I am using Pin for dynamic analysis.
In my dynamic analysis task on 64-bit x86 binary code, I would like to resume the execution at arbitrary program positions (e.g., the second instruction of current executed function) after I fix certain memory access error inside the signal handling callbacks.
It would be something like this:
BOOL catchSignalSEGV(THREADID tid, INT32 sig, CONTEXT *ctx, BOOL hasHandler, const EXCEPTION_INFO *pExceptInfo, VOID *v)
{
// I will first fix the memory access error according to certain rules.
fix();
// then I would like to resume the execution at an arbitrary position, say, at the beginning of current monitored function
set_reg(rip, 0x123456); // set the rip register
PIN_ExecuteAt(ctx); // resume the execution
return false;
}
However, I got this exception: E: PIN_ExecuteAt() cannot be called from a callback.
I know I can resume the execution at "current instruction" by return false at the end of the signal handling function, but basically can I resume at arbitrary positions?

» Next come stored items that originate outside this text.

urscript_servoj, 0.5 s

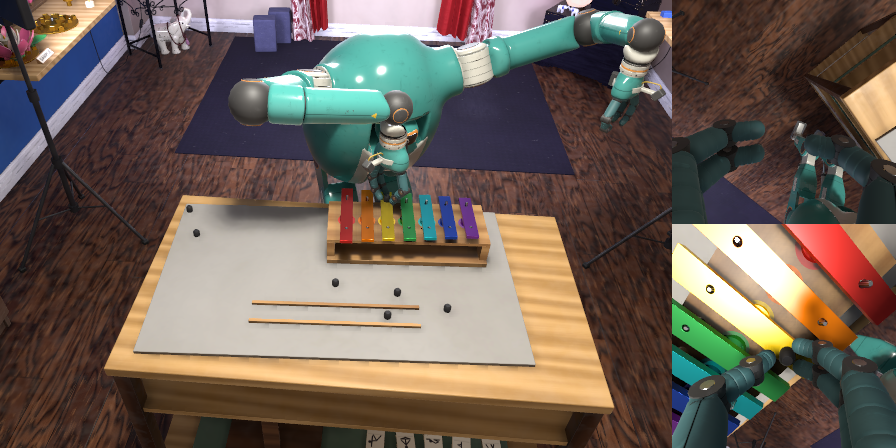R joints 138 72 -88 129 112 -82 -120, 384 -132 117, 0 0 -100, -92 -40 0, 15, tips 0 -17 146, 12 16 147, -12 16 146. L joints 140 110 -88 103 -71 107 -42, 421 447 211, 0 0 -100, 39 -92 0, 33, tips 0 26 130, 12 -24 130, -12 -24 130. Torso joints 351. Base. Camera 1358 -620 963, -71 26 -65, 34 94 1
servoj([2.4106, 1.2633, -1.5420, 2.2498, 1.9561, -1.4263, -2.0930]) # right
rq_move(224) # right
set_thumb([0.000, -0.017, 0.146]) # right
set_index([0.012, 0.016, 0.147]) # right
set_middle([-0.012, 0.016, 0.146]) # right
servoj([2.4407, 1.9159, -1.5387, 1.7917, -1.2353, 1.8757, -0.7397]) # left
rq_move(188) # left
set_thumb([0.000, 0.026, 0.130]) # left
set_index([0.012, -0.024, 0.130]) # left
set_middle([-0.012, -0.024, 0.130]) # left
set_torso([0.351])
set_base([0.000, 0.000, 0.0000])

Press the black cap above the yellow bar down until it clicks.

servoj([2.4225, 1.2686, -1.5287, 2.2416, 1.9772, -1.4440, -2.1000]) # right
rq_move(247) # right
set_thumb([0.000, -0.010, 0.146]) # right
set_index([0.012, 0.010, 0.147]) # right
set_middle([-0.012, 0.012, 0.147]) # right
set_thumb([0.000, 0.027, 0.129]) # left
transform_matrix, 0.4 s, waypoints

Am I clear? Thank you for your help!
The documentation is clear on this:
A tool can call this API to abandon the current analysis function and resume execution of the calling thread at a new application register state. Note that this API does not return back to the caller's analysis function.
This API can be called from an analysis function or a replacement routine, but not from a callback.
The signal handler is considered a callback. You can only use PIN_ExecuteAt in an analysis function or a replacement routine.
One thing you may try to do is to save the context you are interested in and allow the application to resume, ensuring that the next instruction to be executed has an analysis callback attached. You may be able to use if-then instrumentation to improve performance. Then you can call ExecuteAt from that analysis routine.